Th182 - Testing of Multi-Omics System Vaccinology Approaches on Pertussis Vaccine Dataset

Thursday, June 26, 2025

7:30am - 7:45pm East Coast USA Time

AG

Aanya Gupta, Intern

Stanford University
San Jose, California, United States
Holden T. Maecker, Dr., PhD

Professor (Research)
Stanford University
Stanford, California, United States

Abstract Text: New algorithms MOFA and Stabl represent approaches that resolve issues in analyzing complex, heterogeneous datasets by isolating key biological features that explain variability and outcomes of subjects in a dataset.
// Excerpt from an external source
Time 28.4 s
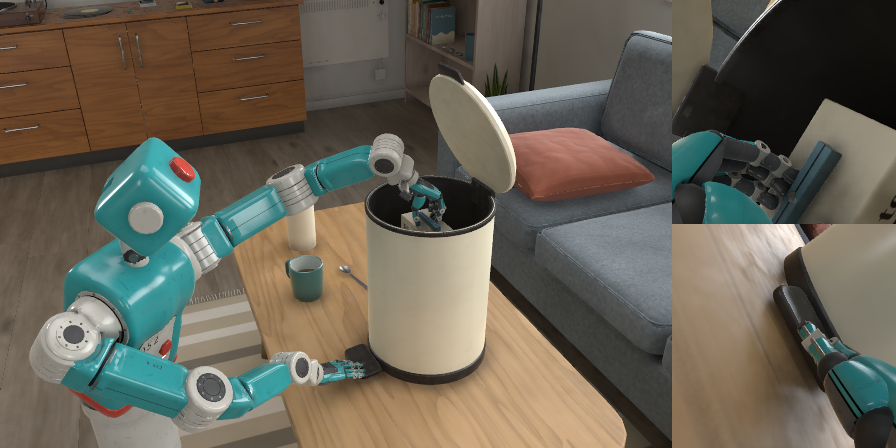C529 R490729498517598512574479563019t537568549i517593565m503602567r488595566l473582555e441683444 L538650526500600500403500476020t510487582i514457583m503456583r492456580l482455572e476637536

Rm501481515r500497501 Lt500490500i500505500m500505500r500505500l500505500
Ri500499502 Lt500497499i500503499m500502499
In this project, MOFA and Stabl were applied to data for pertussis vaccines (CMI-PB dataset) to predict the rankings of values for biological features at specific timepoints post-booster vaccination in 2023, using data from 2020-2022. The datasets included cell frequency, gene expression, cytokine and chemokine concentrations, antigen-specific antibody measurements, and T cell polarization and activation. MOFA used dimensionality reduction and ignored missing values to compute latent factors with weighted features, while Stabl filtered features with high missing values, implementing a KNN imputer before finding the most prominent features across models with different regularization strengths. Both effectively predicted IgG antibody levels against pertussis toxin on Day 14 with MOFA (Spearman correlation ⍴ = 0.387) identifying the baseline value, HSP90AB1, and RIPOR2 and Stabl (⍴ = 0.384) using CHI3L2, USF1, and interleukin-6. Additionally, Stabl (⍴ = 0.172) performed especially well in predicting frequency of Monocytes on Day 1, with monocytes and classical monocytes. Finally, MOFA (⍴ = 0.371) excelled on the difficult task of predicting Th1/Th2 (IFN-γ/IL-5) polarization ratio on Day 30, leveraging the baseline value, IgG against filamentous hemagglutinin (both of which Stabl highlighted as well), and interleukin-17A. Overall, our exploration provides guidance and displays the benefits of using MOFA and Stabl to find the best predictive cell subsets and features for understanding large immunological multi-omics data.